I now lean forward in anticipation of significant art activity on the horizon. Artscape 2024 at the Dallas Arboretum will be Saturday and Sunday, April 27-28. I am turning handsprings with delight to discover that my corner booth #28 will be in the exact center of the festival. In former years when I was at one end or the other, I often wondered about how many people actually walk the entire length of the festival grounds. Now, I smile at the thought that most of the crowd travels at least half-way! I have created many new pieces that have not yet hit the public, so I’m looking forward to bringing these out for vewing.

I have also decided this year to return to the Paint Historic Waxahachie event.

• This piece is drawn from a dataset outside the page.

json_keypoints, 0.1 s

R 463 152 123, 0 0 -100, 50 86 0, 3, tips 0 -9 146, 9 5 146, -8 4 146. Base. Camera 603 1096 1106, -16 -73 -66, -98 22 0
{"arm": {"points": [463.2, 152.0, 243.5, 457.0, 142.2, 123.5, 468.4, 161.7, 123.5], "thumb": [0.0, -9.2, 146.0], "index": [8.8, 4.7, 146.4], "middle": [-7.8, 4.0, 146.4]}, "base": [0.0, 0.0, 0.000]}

It’s been a few years since I’ve done this, and I’m really looking forward to the plein air painting experience once again. I’ll be making trips to Ellis County in April as the competition gets underway, but the main event will be May 17-26. I have really missed the richness of this gathering. The total immersion I feel when kicking out a dozen or more watercolors stirs the emotions in ways I cannot adequately describe. I’m grateful for this opportunity.

And then . . . I’ve been asked to judge the Plein Air on the White River competition in Cotter, Arkansas May 6-11. Not only will I have the pleasure of judging high-quality plein air work; I’ll also lead a workshop of about 15 enthusiastic participants. I also intend to do plenty of painting in that colorful town as the week runs its course. The artists in Cotter, Mountain Home, and the surrounding communities in that part of Arkansas have been such an enrichment to me over the years. I have been honored to judge some of their events as well as conduct workshops and perform demos in their midst. I always leave there with a warmth of friendship that encourages me to continue in this work.

We’ll leave for Palestine early in the morning. The Dogwood Arts Council’s monthly Art Walk will enrich the city throughout the day. Artists and musicians will be sharing their skills in businesses all over downtown. Our Gallery at Redlands will feature my art work for this month, and the brunch served at the Queen Street Grille across the lobby from our Gallery will draw multitudes beyond number. We’re looking forward to a good day filled with the felicity of art.

I’m convinced that my fallow ground has been broken up, and I intend to blog from The Gallery at Redlands sometime tomorrow. In the meantime, I thank you for reading, and look forward to sharing a special word tomorrow.

I make art in order to discover.

I journal when I feel alone.

I blog to remind myself I am not alone.